Per chi ha già visto una partita dell’Albenga allo stadio, non può non aver notato la grande sintonia con il compagno di reparto Barranco. Ti sei trovato fin da subito bene con lui?
“Con Bruno c’è una sintonia speciale, abitiamo anche vicini e siamo sempre assieme, per questo in campo siamo così affiatati. Cerchiamo sempre di svolgere i compiti che ci assegna mister Fossati, cercando prima di difenderci tutti insieme per attaccare in maniera ordinata cercando di far salire la squadra, direi che per adesso stiamo andando bene”.
Esposito ha trascorso tutta la sua intera carriera in Serie D ed una stagione nelle trafile della Juventus under 19 dove ha potuto imparare dai migliori maestri e preparatori in Italia. Hai preso ispirazione da qualche giocatore che hai potuto vedere durante quella esperienza?
“Non mi ispiro a nessun giocatore in particolare, ho però delle preferenze. Alla Juventus non ho avuto un calciatore da utilizzare come modello e da cui potermi ispirare, ma mi è sempre piaciuto vedere e apprendere dalle giocate di Ben Arfa”
Nel modulo di Fossati siamo stati abituati ad osservarti sotto punta, in aiuto di Barranco che è stato impiegato più come punta centrale. E’ questo il tuo ruolo prediletto o è la prima volta che vieni impiegato in quel punto del campo?
“A me piace moltissimo giocare seconda punta, il mio ruolo ideale è proprio questo qua dove mi fa giocare Fossati, lo preferisco alla prima punta. Sono una ‘sotto punta naturale’, ricopro questo ruolo da sempre e l’ho approfondito durante la mia esperienza a Torino potendo attingere da insegnamenti di Serie A. Ho sempre cercato di osservare e assimilare il più possibile dai miei compagni della Juventus e poter giocare in un settore giovanile come quello ti concede di avere un bagaglio calcistico non indifferente. In un eventuale 4-3-3 invece posso anche ricoprire il ruolo di esterno.”
Sei stato cercato sia dal presidente Santi Cosenza che da mister Fossati. Quanto hanno influito questi ‘corteggiamenti’ sulla tua scelta di venire ad Albenga?

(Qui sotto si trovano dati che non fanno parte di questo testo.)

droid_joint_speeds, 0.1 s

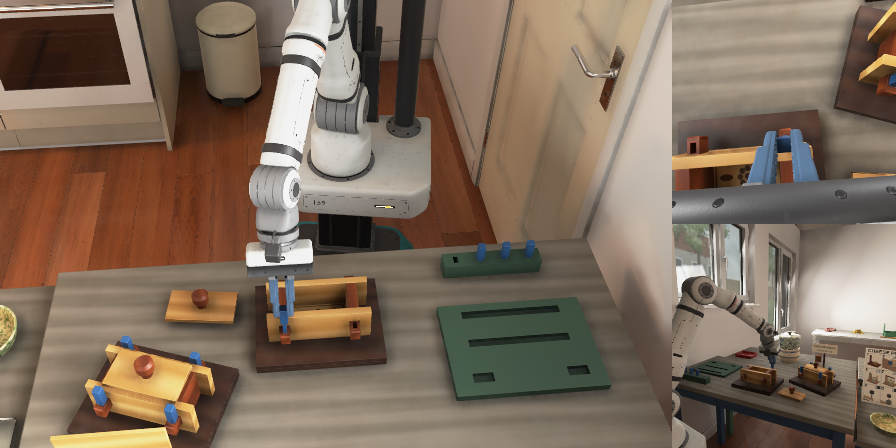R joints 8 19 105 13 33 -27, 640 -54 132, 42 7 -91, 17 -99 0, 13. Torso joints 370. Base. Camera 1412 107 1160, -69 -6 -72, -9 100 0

“Questa estate sono stato chiamato sia dal presidente che dal direttore ma soprattutto dal mister, la sua chiamata è stata importante per la mia scelta di venire qua. Ho avuto subito totale fiducia nei miei confronti e ciò mi ha fatto sentire apprezzato, per un giocatore è importante sentire queste senzasioni prima di approdare in un club, difatti non ho esitato e ho scelto fin da subito l’Albenga”.
Hai percepito l’amore dei tifosi in queste prime partite all’Annibale Riva?

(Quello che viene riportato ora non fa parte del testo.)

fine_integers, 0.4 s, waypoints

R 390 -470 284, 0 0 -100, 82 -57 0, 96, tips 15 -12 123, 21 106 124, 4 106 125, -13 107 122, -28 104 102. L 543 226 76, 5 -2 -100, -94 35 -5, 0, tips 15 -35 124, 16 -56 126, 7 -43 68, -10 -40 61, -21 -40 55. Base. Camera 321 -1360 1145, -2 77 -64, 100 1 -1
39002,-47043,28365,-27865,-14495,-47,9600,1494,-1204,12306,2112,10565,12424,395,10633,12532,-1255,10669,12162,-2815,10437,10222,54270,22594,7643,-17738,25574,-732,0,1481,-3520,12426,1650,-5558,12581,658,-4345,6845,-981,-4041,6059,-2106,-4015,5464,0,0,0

“I nostri tifosi sono fantastici, ci seguono dappertutto sia in casa che in trasferta. Soprattutto al Riva li senti proprio dentro, si può dire con certezza che sono il nostro dodicesimo uomo, sembra veramente di giocare in 12 contro 11. Se sono tantissimi in casa, anche fuori dalle mure amiche accorrono in massa e questo ci permette di spingere ancora di più perchè ci regalano grandi soddisfazioni. Tutte le nostre vittorie le dedichiamo sempre a loro, ogni energia spesa sul campo è per loro. In Serie D è difficile trovare un gruppo di tifosi così presente e affiatato, rendono tutto più bello: il loro attaccamento alla maglia è speciale”.